Whenever we act, it’s our conscious selves doing the acting. But starting in the late 1960 s, psychologists and neurologists started to find evidence that our self-aware part isn’t always in charge. Researchers discovered that we’re deeply influenced by perceptions, thoughts, emotions, and desires about which we’ve no awareness. Their research raised the worrying possibility that much of what we think and do is thought and done by an unconscious part of the brain and inner zombie. A few of the first evidence for this zombie came from studies of those who’d suffered brain injuries.
Studies of those who’d suffered brain injuries.
Some minutes later Warrington and Weiskrantz showed them the first 3 letters of every one of the words they’d just seen and forgotten and asked the amnesics to add some additional letters to make a word. Any word would do. The amnesiacs consistently chose the words they’d seen and forgotten, the interior zombie, somewhere beyond consciousness, retained memories of the words. Our inner zombies can also be capable to control our bodies. F. Suffered carbon monoxide poisoning and lost the capability to recognize objects and shapes. Her eyes were still relaying info to her brain, but the connections between regions of her brain had been damaged in order that she was no longer aware of what was before her. Scientists at the University of Western Ontario set a card on a table in front of D.

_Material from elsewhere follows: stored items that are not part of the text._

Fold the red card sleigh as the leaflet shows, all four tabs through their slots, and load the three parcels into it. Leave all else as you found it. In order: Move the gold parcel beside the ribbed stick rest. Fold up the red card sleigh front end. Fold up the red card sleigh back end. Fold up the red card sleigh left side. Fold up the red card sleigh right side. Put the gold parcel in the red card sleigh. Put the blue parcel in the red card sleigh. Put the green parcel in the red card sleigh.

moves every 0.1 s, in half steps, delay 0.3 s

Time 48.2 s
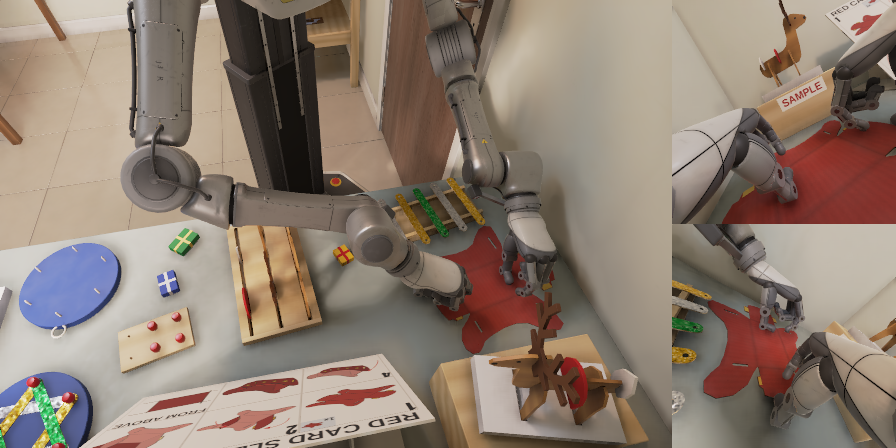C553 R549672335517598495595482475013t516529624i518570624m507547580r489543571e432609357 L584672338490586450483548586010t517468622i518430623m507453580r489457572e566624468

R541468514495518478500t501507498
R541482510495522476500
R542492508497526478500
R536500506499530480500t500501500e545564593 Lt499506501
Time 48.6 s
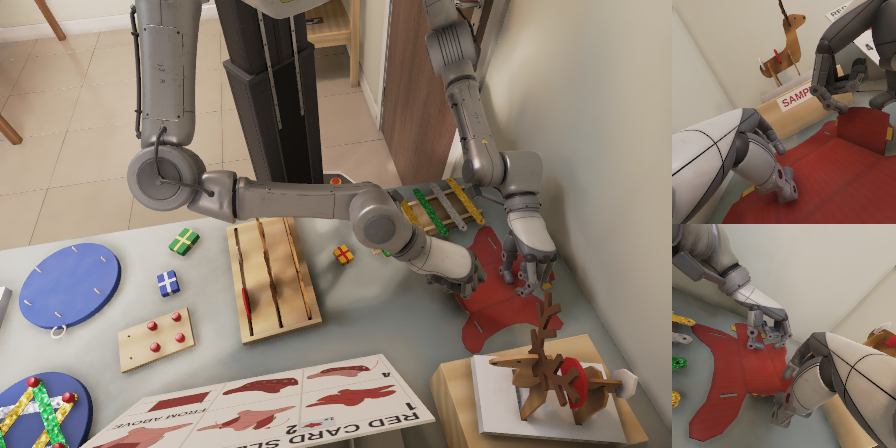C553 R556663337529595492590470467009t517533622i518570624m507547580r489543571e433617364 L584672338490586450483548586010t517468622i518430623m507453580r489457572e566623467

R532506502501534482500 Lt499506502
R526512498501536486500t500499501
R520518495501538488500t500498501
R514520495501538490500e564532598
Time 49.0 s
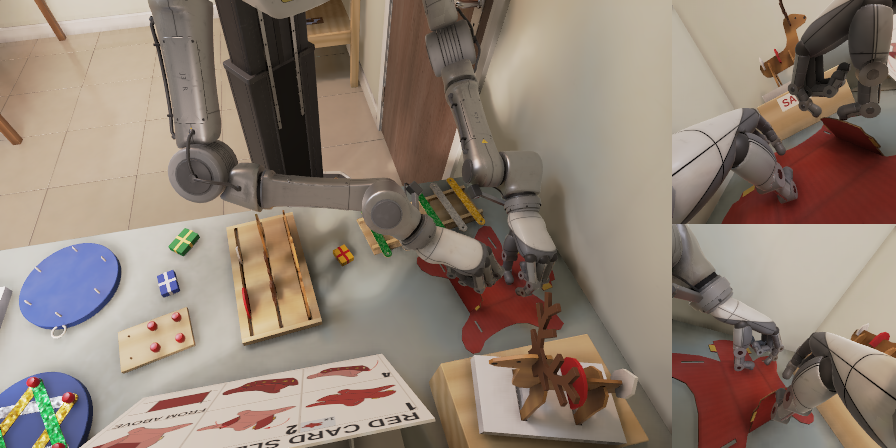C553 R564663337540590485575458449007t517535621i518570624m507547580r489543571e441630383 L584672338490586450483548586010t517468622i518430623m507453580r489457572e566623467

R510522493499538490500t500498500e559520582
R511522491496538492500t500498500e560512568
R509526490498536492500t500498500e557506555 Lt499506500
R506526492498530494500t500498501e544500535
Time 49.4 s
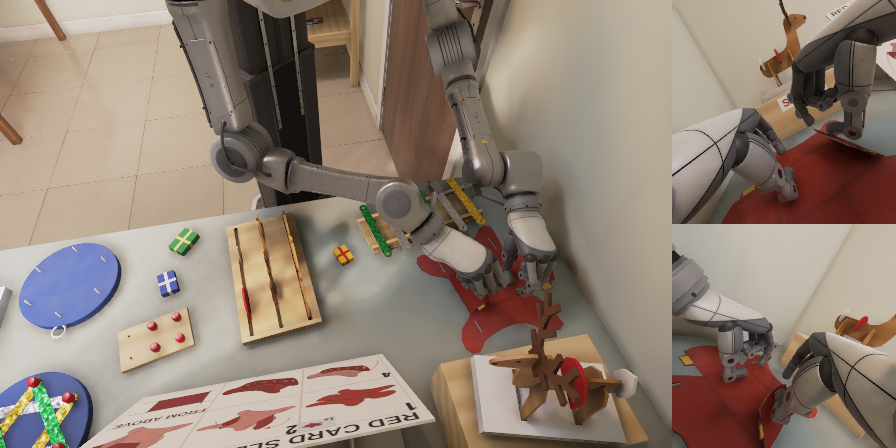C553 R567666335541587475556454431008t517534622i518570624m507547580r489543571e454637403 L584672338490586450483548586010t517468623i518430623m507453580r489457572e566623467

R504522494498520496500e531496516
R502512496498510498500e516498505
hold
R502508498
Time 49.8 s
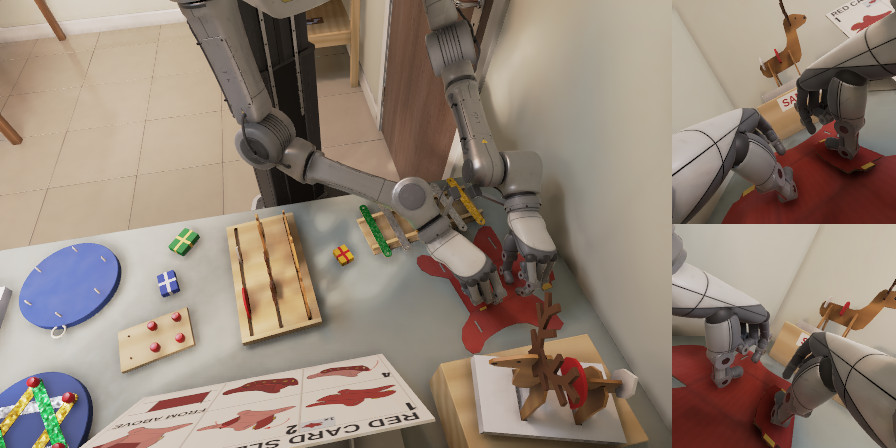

And after that held up a disc with a slot in it. They asked D. To hold the card at the same angle as the slot. She couldn’t. But when asked to put the card in the slot as if she were sending a letter, she immediately and unknowingly turned the card to the correct angle and slipped it in. Nowadays a number of strong new tools can scrutinize the interior zombies in healthful brains. Earlier this year, a team of University of Copenhagen researchers reported rendering 11 healthful people momentarily blind by focusing a ray of magnetism at the rear of the subjects’ heads.
This interfered with the activity of neurons in a region called the visual cortex. For several minutes the neurons were deactivated, and the subjects reported that they couldn’t see anything. At the beginning of the experiment, the subjects who could see at this point in front of 3 lights, each with a button below it. When the center light went on, they’d to reach out their hand and press the button next to it. In some trials, the scientists turned off the center light just as the subjects began reaching, and turned on a different one. The subjects then had to shift their hand movement to press the correct button. Less than a 10th of a second after the light switch, though, the scientists hoped the subjects, instantly blinding them.